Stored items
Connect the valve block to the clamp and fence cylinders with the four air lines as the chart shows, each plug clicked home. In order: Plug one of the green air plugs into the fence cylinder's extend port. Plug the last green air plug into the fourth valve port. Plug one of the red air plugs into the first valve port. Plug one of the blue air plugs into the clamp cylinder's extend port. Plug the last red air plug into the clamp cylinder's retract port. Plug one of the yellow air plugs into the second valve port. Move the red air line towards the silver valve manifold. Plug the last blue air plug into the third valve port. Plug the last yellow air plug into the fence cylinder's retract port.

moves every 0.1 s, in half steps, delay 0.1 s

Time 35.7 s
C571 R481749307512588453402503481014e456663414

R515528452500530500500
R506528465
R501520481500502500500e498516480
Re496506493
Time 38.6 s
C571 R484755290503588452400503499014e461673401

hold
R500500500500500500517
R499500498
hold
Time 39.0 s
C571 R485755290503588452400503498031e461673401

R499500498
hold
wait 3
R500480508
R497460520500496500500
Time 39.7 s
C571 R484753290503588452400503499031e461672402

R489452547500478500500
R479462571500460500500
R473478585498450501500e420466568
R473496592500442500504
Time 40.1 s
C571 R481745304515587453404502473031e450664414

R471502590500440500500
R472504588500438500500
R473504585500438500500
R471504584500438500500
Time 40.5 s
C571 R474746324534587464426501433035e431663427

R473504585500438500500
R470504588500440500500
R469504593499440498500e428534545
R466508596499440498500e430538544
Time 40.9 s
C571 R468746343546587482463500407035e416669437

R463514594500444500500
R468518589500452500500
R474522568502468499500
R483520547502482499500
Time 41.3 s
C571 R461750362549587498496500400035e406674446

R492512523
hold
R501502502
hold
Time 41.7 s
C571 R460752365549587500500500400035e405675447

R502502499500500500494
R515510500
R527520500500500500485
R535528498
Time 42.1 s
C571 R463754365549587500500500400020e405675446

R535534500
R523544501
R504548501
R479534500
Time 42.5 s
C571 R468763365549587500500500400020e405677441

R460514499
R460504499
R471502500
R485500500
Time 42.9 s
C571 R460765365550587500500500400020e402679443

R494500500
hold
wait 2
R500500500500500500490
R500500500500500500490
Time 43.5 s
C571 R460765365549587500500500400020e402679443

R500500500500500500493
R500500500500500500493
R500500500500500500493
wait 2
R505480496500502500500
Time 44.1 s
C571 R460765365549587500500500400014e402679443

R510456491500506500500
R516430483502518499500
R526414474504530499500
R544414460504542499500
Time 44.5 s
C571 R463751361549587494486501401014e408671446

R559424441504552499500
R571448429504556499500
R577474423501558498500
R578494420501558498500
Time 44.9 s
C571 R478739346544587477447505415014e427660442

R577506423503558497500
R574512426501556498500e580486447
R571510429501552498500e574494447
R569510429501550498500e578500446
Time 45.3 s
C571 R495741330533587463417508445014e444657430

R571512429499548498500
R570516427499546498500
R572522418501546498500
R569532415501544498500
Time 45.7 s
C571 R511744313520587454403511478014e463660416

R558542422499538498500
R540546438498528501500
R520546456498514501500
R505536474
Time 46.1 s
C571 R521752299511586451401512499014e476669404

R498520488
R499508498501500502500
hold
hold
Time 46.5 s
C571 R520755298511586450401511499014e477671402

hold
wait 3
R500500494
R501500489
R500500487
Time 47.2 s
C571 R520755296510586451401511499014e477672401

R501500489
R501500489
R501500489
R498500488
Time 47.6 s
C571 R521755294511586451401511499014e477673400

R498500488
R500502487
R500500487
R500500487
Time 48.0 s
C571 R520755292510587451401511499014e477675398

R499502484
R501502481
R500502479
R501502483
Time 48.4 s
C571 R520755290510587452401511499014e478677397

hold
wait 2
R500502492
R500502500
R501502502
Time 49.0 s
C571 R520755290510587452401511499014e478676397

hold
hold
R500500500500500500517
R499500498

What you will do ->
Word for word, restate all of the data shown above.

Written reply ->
Connect the valve block to the clamp and fence cylinders with the four air lines as the chart shows, each plug clicked home. In order: Plug one of the green air plugs into the fence cylinder's extend port. Plug the last green air plug into the fourth valve port. Plug one of the red air plugs into the first valve port. Plug one of the blue air plugs into the clamp cylinder's extend port. Plug the last red air plug into the clamp cylinder's retract port. Plug one of the yellow air plugs into the second valve port. Move the red air line towards the silver valve manifold. Plug the last blue air plug into the third valve port. Plug the last yellow air plug into the fence cylinder's retract port.

moves every 0.1 s, in half steps, delay 0.1 s

Time 35.7 s
C571 R481749307512588453402503481014e456663414

R515528452500530500500
R506528465
R501520481500502500500e498516480
Re496506493
Time 38.6 s
C571 R484755290503588452400503499014e461673401

hold
R500500500500500500517
R499500498
hold
Time 39.0 s
C571 R485755290503588452400503498031e461673401

R499500498
hold
wait 3
R500480508
R497460520500496500500
Time 39.7 s
C571 R484753290503588452400503499031e461672402

R489452547500478500500
R479462571500460500500
R473478585498450501500e420466568
R473496592500442500504
Time 40.1 s
C571 R481745304515587453404502473031e450664414

R471502590500440500500
R472504588500438500500
R473504585500438500500
R471504584500438500500
Time 40.5 s
C571 R474746324534587464426501433035e431663427

R473504585500438500500
R470504588500440500500
R469504593499440498500e428534545
R466508596499440498500e430538544
Time 40.9 s
C571 R468746343546587482463500407035e416669437

R463514594500444500500
R468518589500452500500
R474522568502468499500
R483520547502482499500
Time 41.3 s
C571 R461750362549587498496500400035e406674446

R492512523
hold
R501502502
hold
Time 41.7 s
C571 R460752365549587500500500400035e405675447

R502502499500500500494
R515510500
R527520500500500500485
R535528498
Time 42.1 s
C571 R463754365549587500500500400020e405675446

R535534500
R523544501
R504548501
R479534500
Time 42.5 s
C571 R468763365549587500500500400020e405677441

R460514499
R460504499
R471502500
R485500500
Time 42.9 s
C571 R460765365550587500500500400020e402679443

R494500500
hold
wait 2
R500500500500500500490
R500500500500500500490
Time 43.5 s
C571 R460765365549587500500500400020e402679443

R500500500500500500493
R500500500500500500493
R500500500500500500493
wait 2
R505480496500502500500
Time 44.1 s
C571 R460765365549587500500500400014e402679443

R510456491500506500500
R516430483502518499500
R526414474504530499500
R544414460504542499500
Time 44.5 s
C571 R463751361549587494486501401014e408671446

R559424441504552499500
R571448429504556499500
R577474423501558498500
R578494420501558498500
Time 44.9 s
C571 R478739346544587477447505415014e427660442

R577506423503558497500
R574512426501556498500e580486447
R571510429501552498500e574494447
R569510429501550498500e578500446
Time 45.3 s
C571 R495741330533587463417508445014e444657430

R571512429499548498500
R570516427499546498500
R572522418501546498500
R569532415501544498500
Time 45.7 s
C571 R511744313520587454403511478014e463660416

R558542422499538498500
R540546438498528501500
R520546456498514501500
R505536474
Time 46.1 s
C571 R521752299511586451401512499014e476669404

R498520488
R499508498501500502500
hold
hold
Time 46.5 s
C571 R520755298511586450401511499014e477671402

hold
wait 3
R500500494
R501500489
R500500487
Time 47.2 s
C571 R520755296510586451401511499014e477672401

R501500489
R501500489
R501500489
R498500488
Time 47.6 s
C571 R521755294511586451401511499014e477673400

R498500488
R500502487
R500500487
R500500487
Time 48.0 s
C571 R520755292510587451401511499014e477675398

R499502484
R501502481
R500502479
R501502483
Time 48.4 s
C571 R520755290510587452401511499014e478677397

hold
wait 2
R500502492
R500502500
R501502502
Time 49.0 s
C571 R520755290510587452401511499014e478676397

hold
hold
R500500500500500500517
R499500498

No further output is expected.